KnigaRead.com/
KnigaRead.com » Научные и научно-популярные книги » Языкознание » Анна Разувалова - Писатели-«деревенщики»: литература и консервативная идеология 1970-х годов

Анна Разувалова - Писатели-«деревенщики»: литература и консервативная идеология 1970-х годов

На нашем сайте KnigaRead.com Вы можете абсолютно бесплатно читать книгу онлайн Анна Разувалова, "Писатели-«деревенщики»: литература и консервативная идеология 1970-х годов" бесплатно, без регистрации.
Перейти на страницу:

Писатель не называет имен и заглавий, но один из пародийно пересказанных им текстов угадывается легко – это популярные у читателя очерки Валерия Осипова «Тайна Сибирской платформы» (1958)[1172], где пылко пропагандировалась цивилизующая, просветительская и социально необходимая идея промышленного освоения края, но в такой «саморазоблачительной» гипертрофированно романтической манере, которая выдавала и поверхностное знание местных реалий, и позицию культурного превосходства посланника центра. Другим объектом едких оценок в астафьевской статье стала «молодежная проза», герои которой отправляются работать в Сибирь на строительство ГЭС и вдруг, по словам писателя, открывают, что зарабатывать кусок хлеба трудно[1173]. Автор опять избегает упоминать конкретные имена, но, скорее всего, имеет в виду повесть Анатолия Кузнецова «Продолжение легенды» (1958), чей сюжет соответствует иронически описанной им схеме. Позиция героя повести, вчерашнего школьника, приехавшего на строительство Иркутской ГЭС и воспринимающего себя и своих товарищей в качестве проводников модернизационно-просветительских влияний в «дикой» Сибири, своим неявно «колонизаторским» посылом также могла вызвать у Астафьева раздражение.

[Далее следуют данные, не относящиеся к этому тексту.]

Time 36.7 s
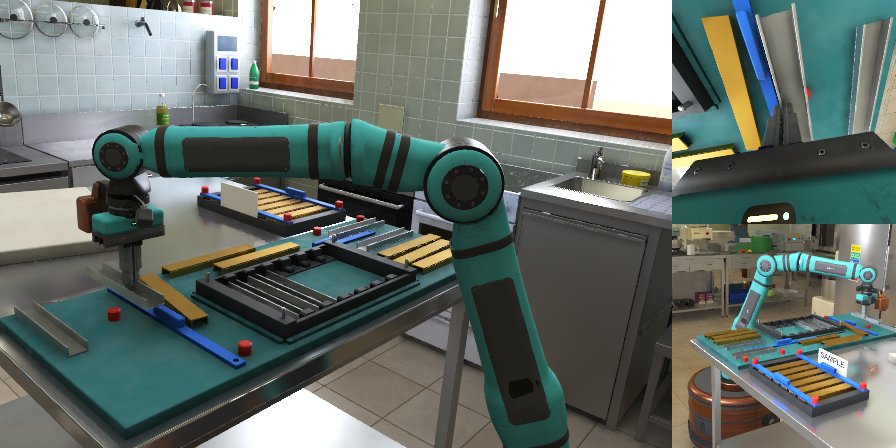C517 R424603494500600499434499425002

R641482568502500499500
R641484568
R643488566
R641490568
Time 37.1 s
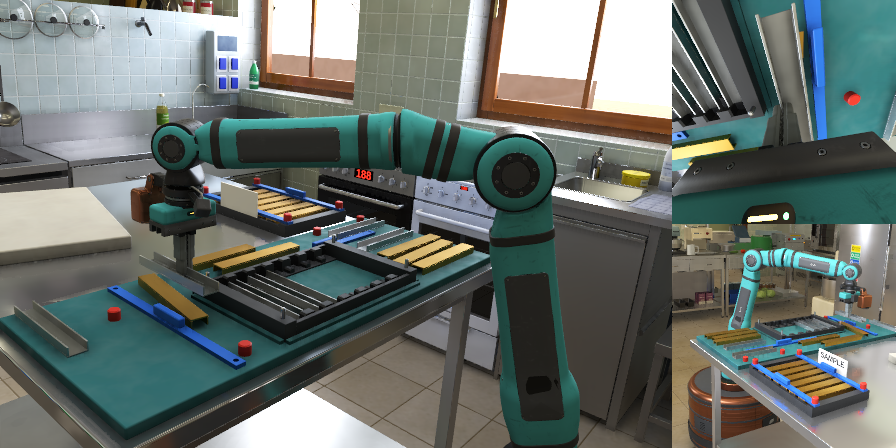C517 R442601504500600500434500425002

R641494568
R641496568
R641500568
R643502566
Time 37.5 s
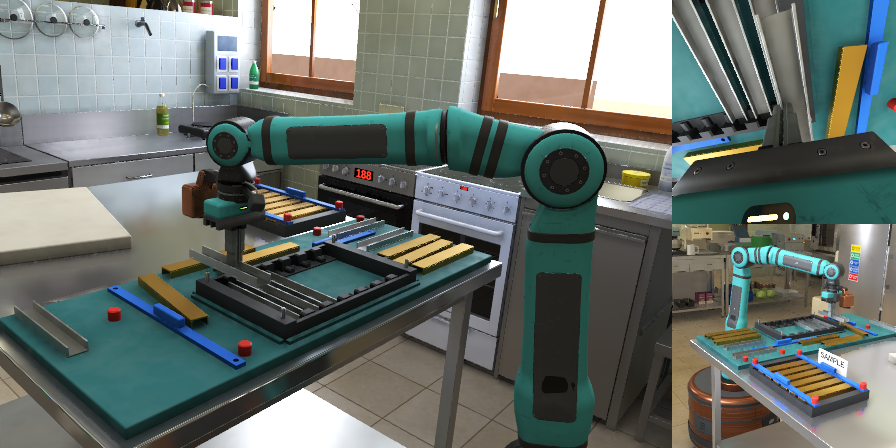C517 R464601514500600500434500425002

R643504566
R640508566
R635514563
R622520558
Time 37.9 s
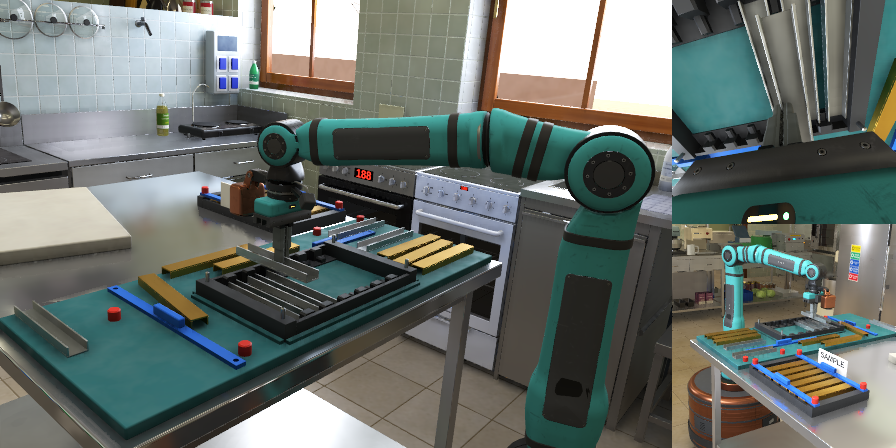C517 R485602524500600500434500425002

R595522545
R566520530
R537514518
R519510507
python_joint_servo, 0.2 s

Кстати, Астафьев, который во время написания статьи жил на Урале, от мифологизации тоже не отказывался (Сибирь у него по-прежнему – исключительная земля, что подтверждается наличием редких человеческих и природных богатств), но экзотизмы, нагнетаемые авторами, побывавшими в Сибири «проездом», вызывают у него противоположное стремление – избежать литературности в разговоре о хорошо знакомых предметах и обстоятельствах. Писатель наверняка сознавал оригинальность ракурса изображения Сибири в «Последнем поклоне», потому в «самопрезентационных» текстах, наподобие автобиографии «Сопричастный всему живому», склонен был ее подчеркивать и возвращаться к прояснению мотивов, заставивших его пойти наперекор описаниям родного края как места героических трудовых буден и не менее героического испытания собственной выносливости:

В пятидесятые годы, когда в Сибири развертывалось строительство Братской и Красноярской ГЭС и сюда хлынули тысячи людей, в нашей литературе появилось немало произведений, повествующих в стихах и прозе о покорении и освоении этого края. Тогда-то меня и насторожило и больно задело одно обстоятельство: по некоторым книгам получалось, будто здесь до этой поры никого и ничего не было. И захотелось мне сказать свое слово о Сибири…[1174]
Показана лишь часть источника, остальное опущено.